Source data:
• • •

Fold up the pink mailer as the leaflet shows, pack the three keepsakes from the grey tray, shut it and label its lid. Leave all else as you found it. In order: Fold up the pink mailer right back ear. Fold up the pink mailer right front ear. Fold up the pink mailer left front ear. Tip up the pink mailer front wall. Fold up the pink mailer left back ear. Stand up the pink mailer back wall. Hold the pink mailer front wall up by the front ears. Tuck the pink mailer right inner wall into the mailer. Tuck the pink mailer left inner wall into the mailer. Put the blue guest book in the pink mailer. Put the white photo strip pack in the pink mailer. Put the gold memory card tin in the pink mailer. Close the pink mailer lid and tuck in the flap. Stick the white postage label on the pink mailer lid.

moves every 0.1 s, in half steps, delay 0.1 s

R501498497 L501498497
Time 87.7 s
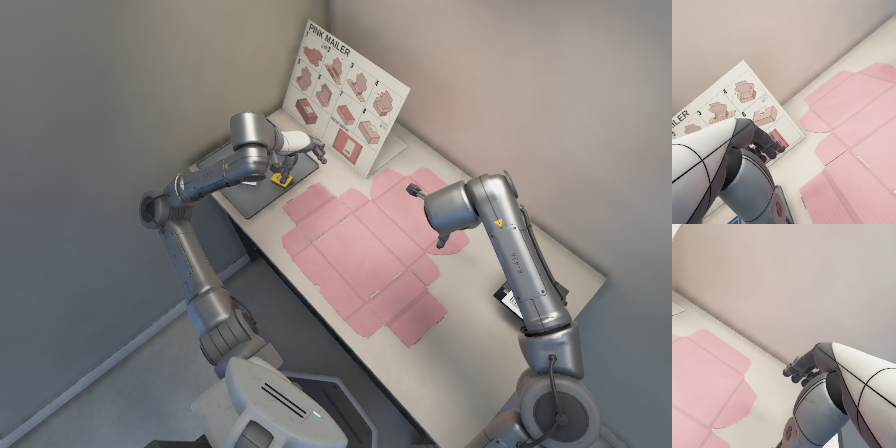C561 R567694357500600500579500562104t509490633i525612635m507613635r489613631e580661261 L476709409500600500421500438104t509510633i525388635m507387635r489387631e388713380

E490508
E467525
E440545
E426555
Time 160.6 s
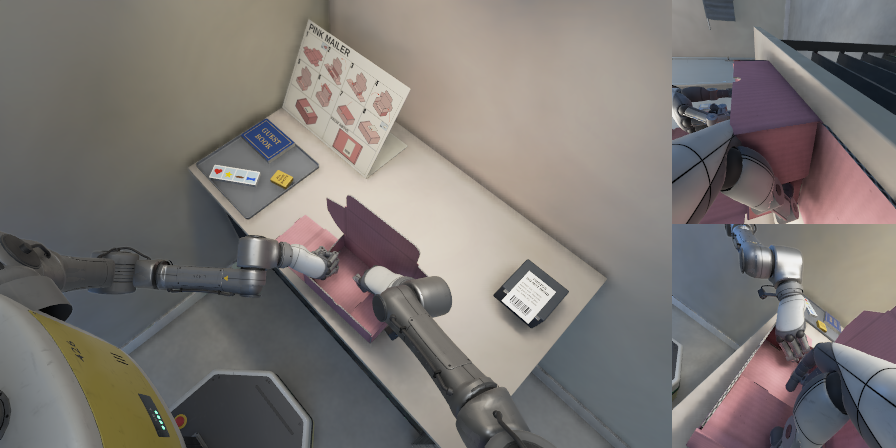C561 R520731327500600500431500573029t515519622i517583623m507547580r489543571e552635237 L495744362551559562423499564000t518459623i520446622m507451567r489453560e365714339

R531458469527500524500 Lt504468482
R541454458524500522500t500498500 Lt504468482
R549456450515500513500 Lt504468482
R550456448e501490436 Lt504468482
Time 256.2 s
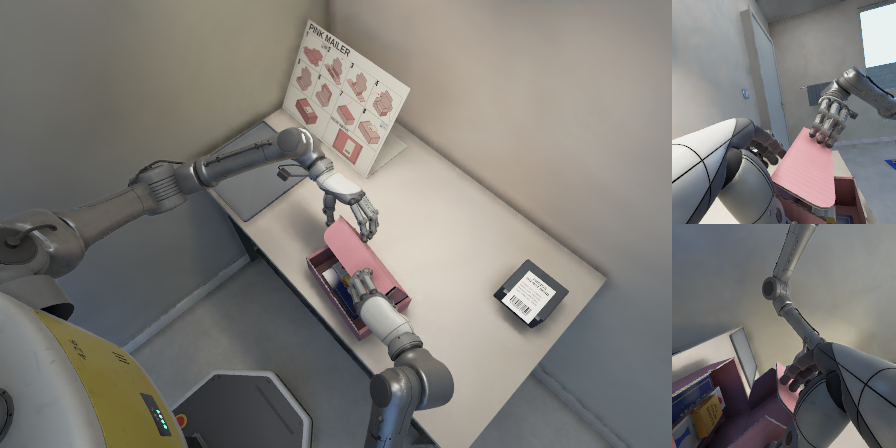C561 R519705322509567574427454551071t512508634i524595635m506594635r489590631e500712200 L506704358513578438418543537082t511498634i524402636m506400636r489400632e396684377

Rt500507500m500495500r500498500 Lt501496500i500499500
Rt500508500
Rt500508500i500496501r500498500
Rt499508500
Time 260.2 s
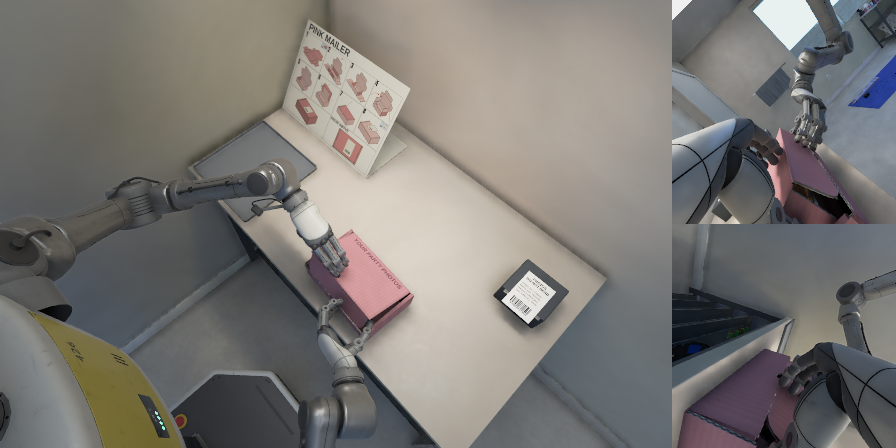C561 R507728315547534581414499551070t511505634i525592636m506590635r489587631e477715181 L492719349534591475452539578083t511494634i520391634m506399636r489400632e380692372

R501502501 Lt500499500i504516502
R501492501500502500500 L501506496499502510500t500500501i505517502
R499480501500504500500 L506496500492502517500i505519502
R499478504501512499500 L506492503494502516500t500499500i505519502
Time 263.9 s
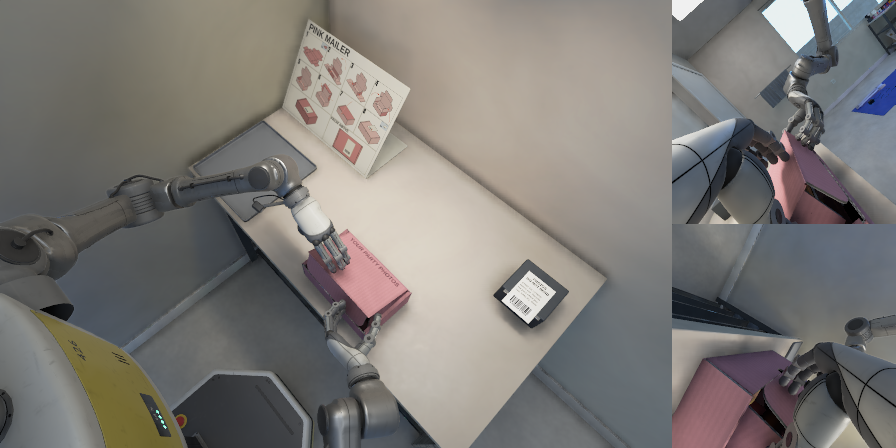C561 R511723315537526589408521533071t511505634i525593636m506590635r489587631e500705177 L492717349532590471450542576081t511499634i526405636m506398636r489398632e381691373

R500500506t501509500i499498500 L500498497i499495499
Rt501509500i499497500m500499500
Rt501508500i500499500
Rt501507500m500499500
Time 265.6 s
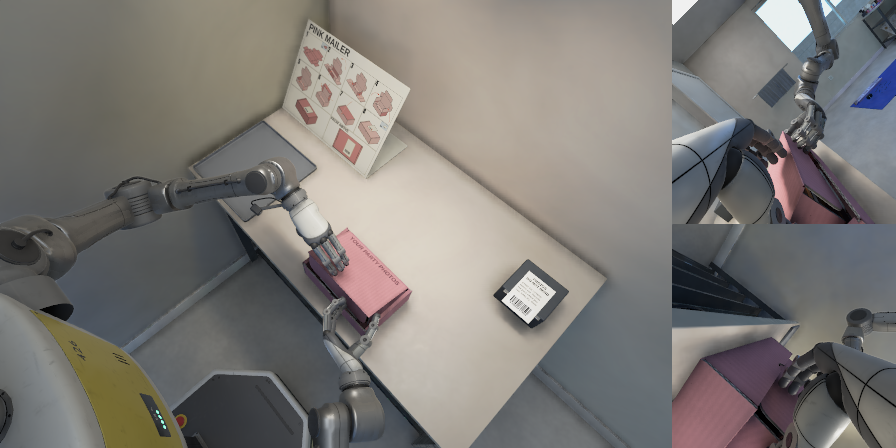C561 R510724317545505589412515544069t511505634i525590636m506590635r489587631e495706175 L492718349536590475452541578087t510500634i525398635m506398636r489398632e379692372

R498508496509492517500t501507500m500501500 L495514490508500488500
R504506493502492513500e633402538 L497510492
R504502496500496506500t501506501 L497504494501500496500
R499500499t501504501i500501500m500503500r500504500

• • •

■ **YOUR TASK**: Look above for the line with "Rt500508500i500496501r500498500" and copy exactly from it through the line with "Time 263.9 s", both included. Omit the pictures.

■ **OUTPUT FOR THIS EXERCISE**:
Rt500508500i500496501r500498500
Rt499508500
Time 260.2 s
C561 R507728315547534581414499551070t511505634i525592636m506590635r489587631e477715181 L492719349534591475452539578083t511494634i520391634m506399636r489400632e380692372

R501502501 Lt500499500i504516502
R501492501500502500500 L501506496499502510500t500500501i505517502
R499480501500504500500 L506496500492502517500i505519502
R499478504501512499500 L506492503494502516500t500499500i505519502
Time 263.9 s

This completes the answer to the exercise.